De l'ensemble de ces éléments, il ressort que le service public de la justice n'a pas commis un déni de justice et au contraire, a mené des diligences nombreuses qui n'ont pu aboutir ni à identifier l'auteur des faits litigieux ni à établir les circonstances exactes des faits et leur déroulement.
En l'absence de démonstration de l'existence d'une faute lourde ou d'un déni de justice, c'est en vain que Mme [S] sollicite de la cour l'infirmation du jugement déféré.
Au surplus, s'agissant de la perte de chance certaine de voir l'auteur des faits traduit devant le tribunal répressif, puis condamné, c'est également justement que le tribunal a retenu, par d'exacts motifs adoptés par cette cour, que Mme [S] était défaillante dans l'administration de la preuve qui lui incombait.
Il sera encore ajouté que le parquet dispose de l'opportunité des poursuites et que compte tenu des éléments recueillis, il a pu décider de classer l'affaire. C'est donc de manière hypothétique, sans aucun caractère certain, que Mme [S] prétend qu'une telle affaire traduite devant le tribunal, avec les éléments tels que recueillis, aurait abouti à la condamnation de l'auteur des faits qu'elle dénonce. Enfin, la perte du dossier de la procédure n'a pas privé Mme [S] d'une chance certaine de participer à un éventuel procès pénal puisque rien ne lui interdisait de déposer une nouvelle plainte pour les faits dénoncés ou saisir le juge d'instruction d'une plainte avec constitution de partie civile.
Le jugement sera dès lors confirmé en ce qu'il rejette la demande de dommages et intérêts de Mme [S].
Sur les demandes accessoires
Le sens du présent arrêt conduit à confirmer le jugement en ses dispositions relatives aux dépens et à l'article 700 du code de procédure civile.
Mme [S], partie perdante, supportera les dépens d'appel.
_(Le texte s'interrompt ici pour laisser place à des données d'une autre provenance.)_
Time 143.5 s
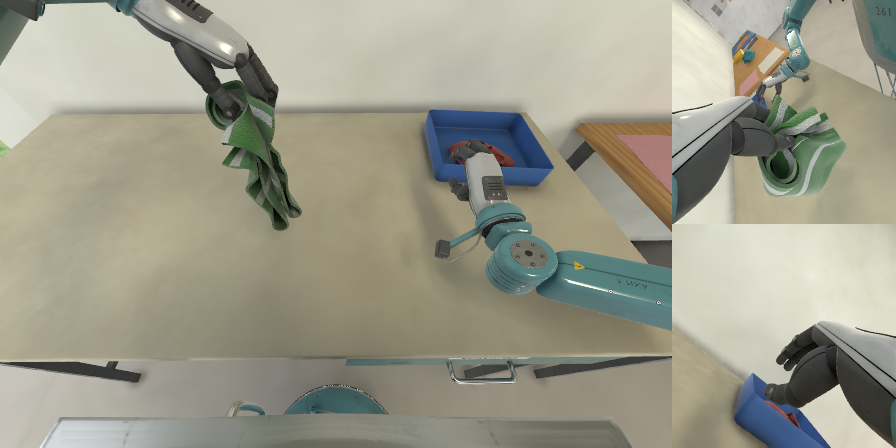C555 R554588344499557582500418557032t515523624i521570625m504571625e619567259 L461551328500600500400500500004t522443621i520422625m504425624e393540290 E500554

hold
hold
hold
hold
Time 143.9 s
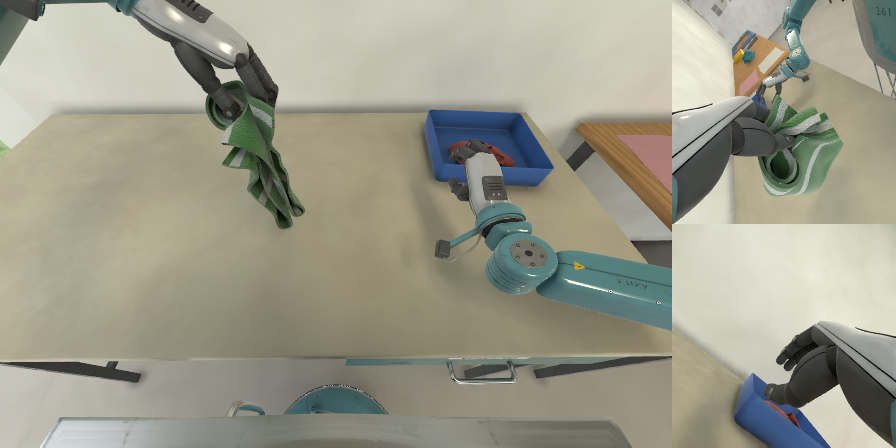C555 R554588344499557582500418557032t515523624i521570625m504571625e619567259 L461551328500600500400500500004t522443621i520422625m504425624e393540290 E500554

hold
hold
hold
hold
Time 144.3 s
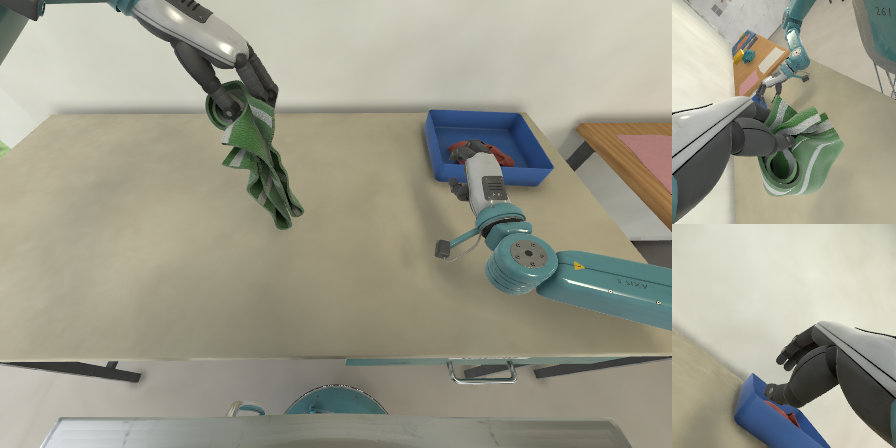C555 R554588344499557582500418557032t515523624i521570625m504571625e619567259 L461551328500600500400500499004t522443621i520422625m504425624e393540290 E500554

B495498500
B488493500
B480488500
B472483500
Sa demande fondée sur les dispositions de l'article 700 du code de procédure civile sera, par voie de conséquence, rejetée.
Il apparaît équitable d'allouer la somme de 2 000 euros à l'agent judiciaire de l'Etat sur le fondement de l'article 700 du code de procédure civile. Mme [S] sera condamnée au paiement de cette somme.
PAR CES MOTIFS
La cour,
Statuant par arrêt contradictoire, mis à disposition,
Confirme le jugement ;
Y ajoutant,
Condamne Mme [S] aux dépens de l'instance ;
Condamne Mme [S] à verser à l'agent judiciaire de l'Etat la somme de 2 000 euros sur le fondement de l'article 700 du code de procédure civile ;
Rejette toute autre demande.
- prononcé publiquement par mise à disposition de l'arrêt au greffe de la cour, les parties en ayant été préalablement avisées dans les conditions prévues au deuxième alinéa de l'article 450 du code de procédure civile.
- signé par Madame Anna MANES, Présidente et par Madame Rosanna VALETTE, Greffière, auquel la minute de la décision a été remise par le magistrat signataire.